MOSCOW, July 30 (RIA Novosti) – French energy major Total said Wednesday it was going to assess the full impact of harsher western sanctions against Russia, which is its main oil and gas supplier, The Wall Street Journal said referring to the French firm’s second-quarter estimates.

“Russia is a crucial market for Total, which expects the biggest share of its oil and gas output to come from the country by 2020,” the New York-based daily said.

The paper quoted Total’s Chief Financial Officer Patrick de la Chevardiere as saying in a conference call that Russia is “a great oil and gas country and we'll have to wait and see the nature of these new sanctions first.”

The French energy giant, which owns about 18 percent of Novatek, Russia’s second-largest gas producer, on Wednesday adjusted its second-quarter net profit estimates to post a 12 percent drop.

Earlier this month, Total stopped increasing its share in Novatek following the crash of Malaysia Airlines Flight MH17 in eastern Ukraine.

“We stopped buying shares in Novatek the day of the plane accident, considering all the uncertainties that this event could lead to,” the French company’s CEO was quoted as saying by the UK’s Financial Times newspaper.

According to The Wall Street Journal, Total expects its hydrocarbon production in Russia to rise to 400,000 barrels a day from 207,000 in 2013, “thanks to its partnership with Novatek and their joint project of liquefied natural gas of Yamal, off the Arctic Circle, along with China National Petroleum Corp.”
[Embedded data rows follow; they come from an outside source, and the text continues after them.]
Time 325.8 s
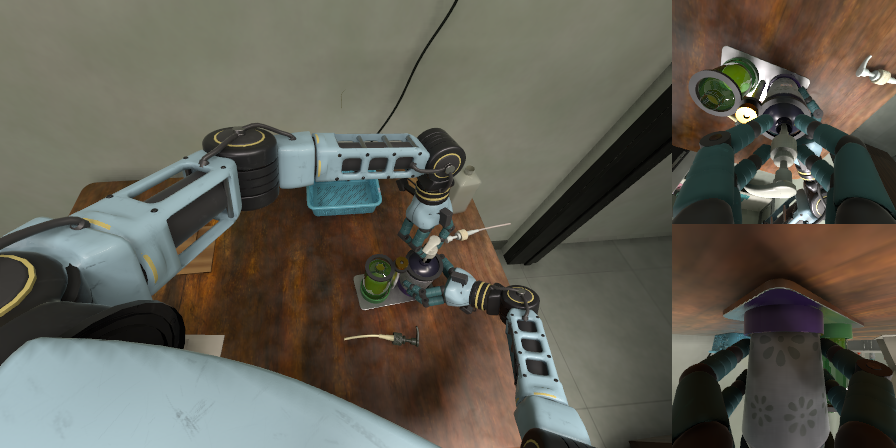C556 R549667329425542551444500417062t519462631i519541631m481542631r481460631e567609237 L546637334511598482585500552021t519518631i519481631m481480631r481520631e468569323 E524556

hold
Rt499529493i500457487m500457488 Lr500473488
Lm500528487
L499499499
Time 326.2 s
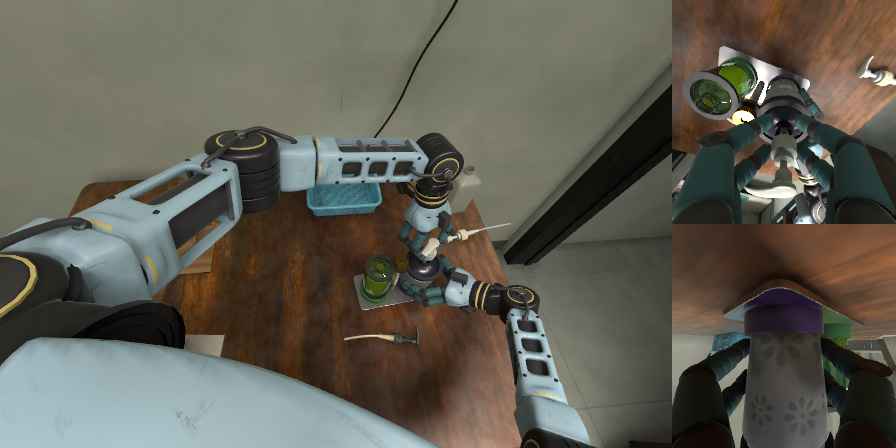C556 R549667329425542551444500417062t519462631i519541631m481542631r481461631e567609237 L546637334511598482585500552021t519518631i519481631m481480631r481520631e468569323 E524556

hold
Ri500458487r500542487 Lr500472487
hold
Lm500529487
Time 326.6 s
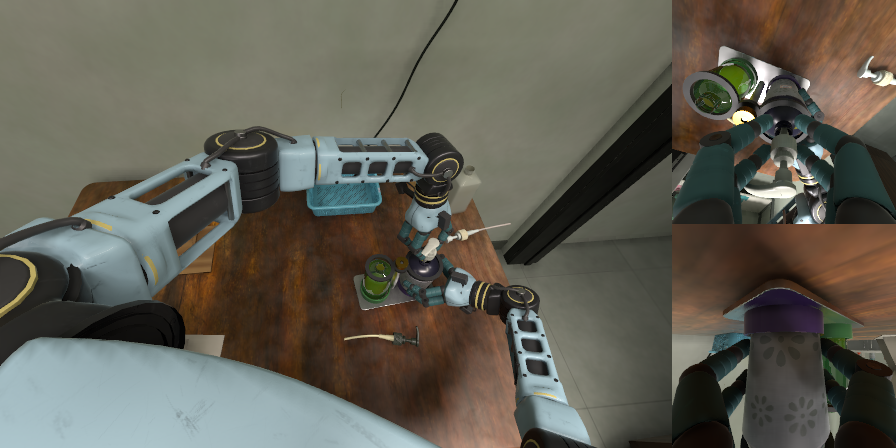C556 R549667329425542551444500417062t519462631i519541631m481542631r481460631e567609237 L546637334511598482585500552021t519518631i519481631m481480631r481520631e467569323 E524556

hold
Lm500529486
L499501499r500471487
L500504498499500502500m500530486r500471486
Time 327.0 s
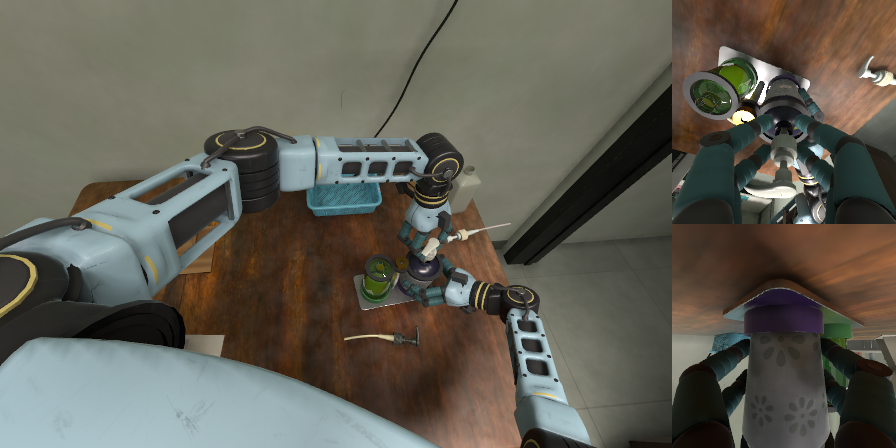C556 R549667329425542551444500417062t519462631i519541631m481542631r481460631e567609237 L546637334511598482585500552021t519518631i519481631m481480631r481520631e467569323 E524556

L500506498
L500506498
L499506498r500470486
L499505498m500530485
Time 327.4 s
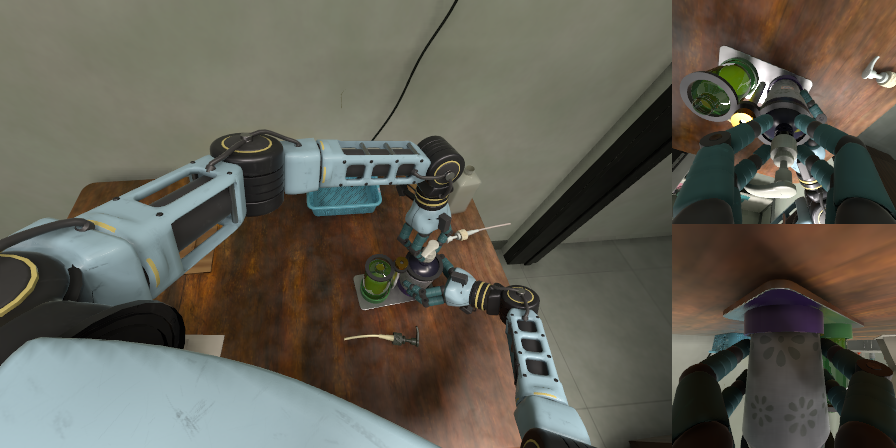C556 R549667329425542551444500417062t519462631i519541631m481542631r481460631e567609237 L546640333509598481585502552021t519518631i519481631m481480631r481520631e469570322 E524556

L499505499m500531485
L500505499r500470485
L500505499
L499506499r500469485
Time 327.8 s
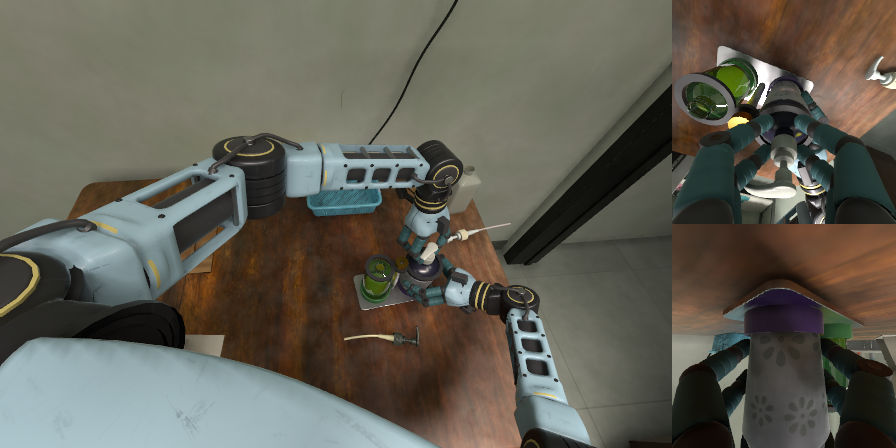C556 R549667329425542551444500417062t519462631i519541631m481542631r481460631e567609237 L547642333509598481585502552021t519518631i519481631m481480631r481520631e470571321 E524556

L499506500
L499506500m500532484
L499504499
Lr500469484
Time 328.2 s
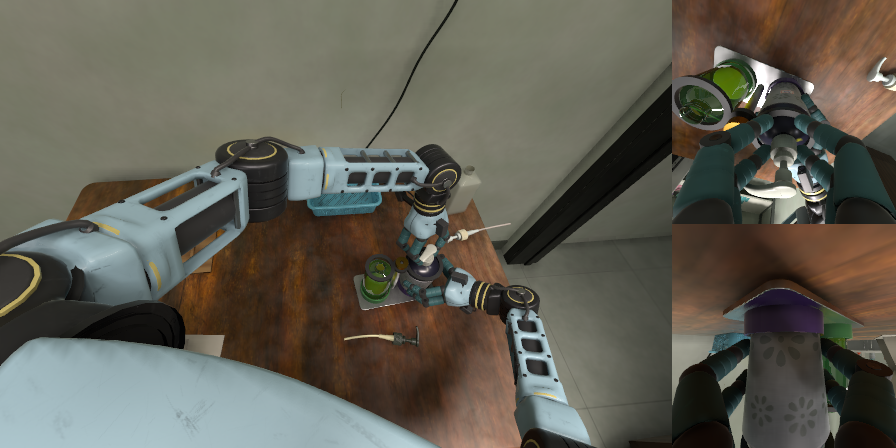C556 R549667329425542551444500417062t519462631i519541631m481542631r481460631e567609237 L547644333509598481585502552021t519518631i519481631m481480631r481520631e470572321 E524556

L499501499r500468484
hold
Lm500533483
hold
On Tuesday, the European Union agreed a new set of economic sanctions against Russia over the Ukrainian crisis, which limit access to EU capital markets for Russian state-owned financial institutions, impose an embargo on trade in arms, establish an export ban for dual-use goods for military end users, and curtail Russian access to sensitive technologies particularly in the oil sector.

Russia has repeatedly called the “language of sanctions” counterproductive and said these measures would have a boomerang effect.